Jika seorang wanita ingin melakukan biopsi serviks untuk memeriksa infeksi HPV, maka tes HPV saja akan lebih akurat. Hal ini dikarenakan biopsi serviks hanya mengambil jaringan serviks dari area lesi, sehingga tidak memungkinkan untuk menguji semua jaringan pada serviks, sehingga virus HPV mungkin tidak terdistribusi dengan jelas pada area tempat biopsi diambil dan menyebabkan tidak terdeteksinya infeksi HPV yang jelas pada biopsi, sehingga mungkin saja tidak ada sel pectus excavatum yang ditemukan pada biopsi serviks dan tidak ada masalah abnormal lainnya yang terdeteksi, namun ternyata masih terdapat infeksi virus HPV. infeksi virus HPV masih ada.

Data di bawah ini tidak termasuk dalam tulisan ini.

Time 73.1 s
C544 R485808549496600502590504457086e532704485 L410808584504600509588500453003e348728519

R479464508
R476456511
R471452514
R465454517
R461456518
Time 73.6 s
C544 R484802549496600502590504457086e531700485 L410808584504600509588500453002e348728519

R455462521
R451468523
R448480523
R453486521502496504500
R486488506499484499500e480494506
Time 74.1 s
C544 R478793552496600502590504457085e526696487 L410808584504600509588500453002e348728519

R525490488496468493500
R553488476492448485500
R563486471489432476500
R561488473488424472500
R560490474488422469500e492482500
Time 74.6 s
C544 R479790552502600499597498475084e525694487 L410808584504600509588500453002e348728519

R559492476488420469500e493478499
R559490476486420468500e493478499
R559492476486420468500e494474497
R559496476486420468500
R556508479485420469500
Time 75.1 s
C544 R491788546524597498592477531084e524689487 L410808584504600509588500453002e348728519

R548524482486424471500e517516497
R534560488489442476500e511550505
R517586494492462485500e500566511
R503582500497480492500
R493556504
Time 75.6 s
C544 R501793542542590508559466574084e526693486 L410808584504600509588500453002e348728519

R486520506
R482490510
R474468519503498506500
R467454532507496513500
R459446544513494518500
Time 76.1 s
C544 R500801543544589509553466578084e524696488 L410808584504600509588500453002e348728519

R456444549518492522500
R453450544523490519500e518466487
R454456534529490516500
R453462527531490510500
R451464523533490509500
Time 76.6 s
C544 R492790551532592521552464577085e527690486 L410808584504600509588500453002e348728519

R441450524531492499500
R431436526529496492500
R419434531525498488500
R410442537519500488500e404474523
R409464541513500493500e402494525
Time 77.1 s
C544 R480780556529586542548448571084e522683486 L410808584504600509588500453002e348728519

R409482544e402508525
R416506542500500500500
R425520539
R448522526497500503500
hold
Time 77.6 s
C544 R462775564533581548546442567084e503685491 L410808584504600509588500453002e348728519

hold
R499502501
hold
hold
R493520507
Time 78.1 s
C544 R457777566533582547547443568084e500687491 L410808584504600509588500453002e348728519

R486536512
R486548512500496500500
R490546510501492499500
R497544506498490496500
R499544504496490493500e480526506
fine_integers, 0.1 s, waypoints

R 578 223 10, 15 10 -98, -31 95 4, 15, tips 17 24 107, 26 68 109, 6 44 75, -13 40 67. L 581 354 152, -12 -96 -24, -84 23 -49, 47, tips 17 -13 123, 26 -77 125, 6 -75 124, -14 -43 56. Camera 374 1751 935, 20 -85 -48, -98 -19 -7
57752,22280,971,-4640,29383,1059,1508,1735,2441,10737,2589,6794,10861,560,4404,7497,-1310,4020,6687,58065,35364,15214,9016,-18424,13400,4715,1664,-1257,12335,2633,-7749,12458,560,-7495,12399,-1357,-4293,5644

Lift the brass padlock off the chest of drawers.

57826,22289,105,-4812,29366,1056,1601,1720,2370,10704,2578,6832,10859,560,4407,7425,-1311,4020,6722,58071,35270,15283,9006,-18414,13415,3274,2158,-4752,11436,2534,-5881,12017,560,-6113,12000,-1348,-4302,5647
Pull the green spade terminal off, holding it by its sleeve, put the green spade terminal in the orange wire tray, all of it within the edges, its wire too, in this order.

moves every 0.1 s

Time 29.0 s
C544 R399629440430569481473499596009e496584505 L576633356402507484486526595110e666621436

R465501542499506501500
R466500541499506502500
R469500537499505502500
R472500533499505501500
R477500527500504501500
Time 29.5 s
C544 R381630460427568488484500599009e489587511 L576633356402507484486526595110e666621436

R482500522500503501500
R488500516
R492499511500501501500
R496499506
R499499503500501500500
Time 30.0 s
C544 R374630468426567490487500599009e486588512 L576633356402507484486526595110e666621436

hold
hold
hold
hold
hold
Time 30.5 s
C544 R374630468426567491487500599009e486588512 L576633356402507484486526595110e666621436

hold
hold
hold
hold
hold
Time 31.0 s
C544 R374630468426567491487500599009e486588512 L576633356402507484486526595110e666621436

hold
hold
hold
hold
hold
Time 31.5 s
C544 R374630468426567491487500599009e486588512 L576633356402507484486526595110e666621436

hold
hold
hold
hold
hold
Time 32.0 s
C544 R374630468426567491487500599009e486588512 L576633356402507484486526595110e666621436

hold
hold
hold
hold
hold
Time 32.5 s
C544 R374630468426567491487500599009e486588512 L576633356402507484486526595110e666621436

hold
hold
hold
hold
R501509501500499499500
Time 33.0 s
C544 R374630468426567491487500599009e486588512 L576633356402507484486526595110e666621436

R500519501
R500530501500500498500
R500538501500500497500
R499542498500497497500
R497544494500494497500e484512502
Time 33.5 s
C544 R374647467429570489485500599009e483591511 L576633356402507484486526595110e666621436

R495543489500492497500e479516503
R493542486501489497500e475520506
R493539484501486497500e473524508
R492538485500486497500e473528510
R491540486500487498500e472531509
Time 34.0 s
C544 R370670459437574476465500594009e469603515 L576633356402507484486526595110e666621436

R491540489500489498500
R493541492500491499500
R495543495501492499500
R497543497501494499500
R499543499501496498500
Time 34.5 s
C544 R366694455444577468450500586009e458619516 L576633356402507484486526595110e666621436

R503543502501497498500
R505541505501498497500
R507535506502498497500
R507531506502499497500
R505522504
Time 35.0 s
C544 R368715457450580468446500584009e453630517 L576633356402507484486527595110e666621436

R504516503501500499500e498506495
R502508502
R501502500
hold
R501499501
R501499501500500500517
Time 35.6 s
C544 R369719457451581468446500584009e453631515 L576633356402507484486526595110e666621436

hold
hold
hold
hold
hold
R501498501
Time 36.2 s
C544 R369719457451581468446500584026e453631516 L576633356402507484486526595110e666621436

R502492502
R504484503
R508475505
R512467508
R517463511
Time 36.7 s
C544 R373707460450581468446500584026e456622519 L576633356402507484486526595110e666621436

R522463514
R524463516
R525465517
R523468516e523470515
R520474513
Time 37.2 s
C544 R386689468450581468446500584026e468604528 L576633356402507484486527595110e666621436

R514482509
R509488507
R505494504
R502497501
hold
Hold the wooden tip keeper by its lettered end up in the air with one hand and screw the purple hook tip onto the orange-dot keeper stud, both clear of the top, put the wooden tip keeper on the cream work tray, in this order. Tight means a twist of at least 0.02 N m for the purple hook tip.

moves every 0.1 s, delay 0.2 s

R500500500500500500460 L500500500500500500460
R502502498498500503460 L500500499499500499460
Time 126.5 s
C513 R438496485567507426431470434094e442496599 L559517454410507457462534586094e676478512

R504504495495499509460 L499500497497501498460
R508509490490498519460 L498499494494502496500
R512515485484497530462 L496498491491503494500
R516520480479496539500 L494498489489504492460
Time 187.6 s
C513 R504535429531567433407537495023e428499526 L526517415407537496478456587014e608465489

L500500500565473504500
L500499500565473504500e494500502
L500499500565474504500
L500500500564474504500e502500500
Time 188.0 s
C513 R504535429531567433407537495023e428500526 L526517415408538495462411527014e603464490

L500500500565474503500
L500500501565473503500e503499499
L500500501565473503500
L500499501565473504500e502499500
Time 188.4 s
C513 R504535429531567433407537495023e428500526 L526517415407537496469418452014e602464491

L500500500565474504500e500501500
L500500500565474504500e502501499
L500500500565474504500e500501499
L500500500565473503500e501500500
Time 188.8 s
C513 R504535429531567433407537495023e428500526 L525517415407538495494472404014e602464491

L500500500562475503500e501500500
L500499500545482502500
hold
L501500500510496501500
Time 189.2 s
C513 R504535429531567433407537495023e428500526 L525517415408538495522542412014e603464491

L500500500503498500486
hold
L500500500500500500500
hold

Oleh karena itu, ketika seorang wanita perlu dites untuk infeksi HPV, diagnosis tidak harus dikonfirmasi dengan biopsi, tetapi dengan HPVDNA atau kariotipe HPV. Biopsi serviks dilakukan untuk mendeteksi adanya lesi serviks, yang paling umum adalah neoplasia intraepitel serviks dan bahkan kanker serviks, yang harus didiagnosis dengan biopsi, sedangkan HPV hanya mendeteksi infeksi HPV dan bukan lesi serviks. Jadi, jika seorang wanita hanya ingin menguji infeksi HPV, maka biopsi biasanya tidak diperlukan, tetapi tes HPV sederhana sudah cukup, tetapi jika dia memeriksa masalah lesi serviks, maka biopsi harus dilakukan.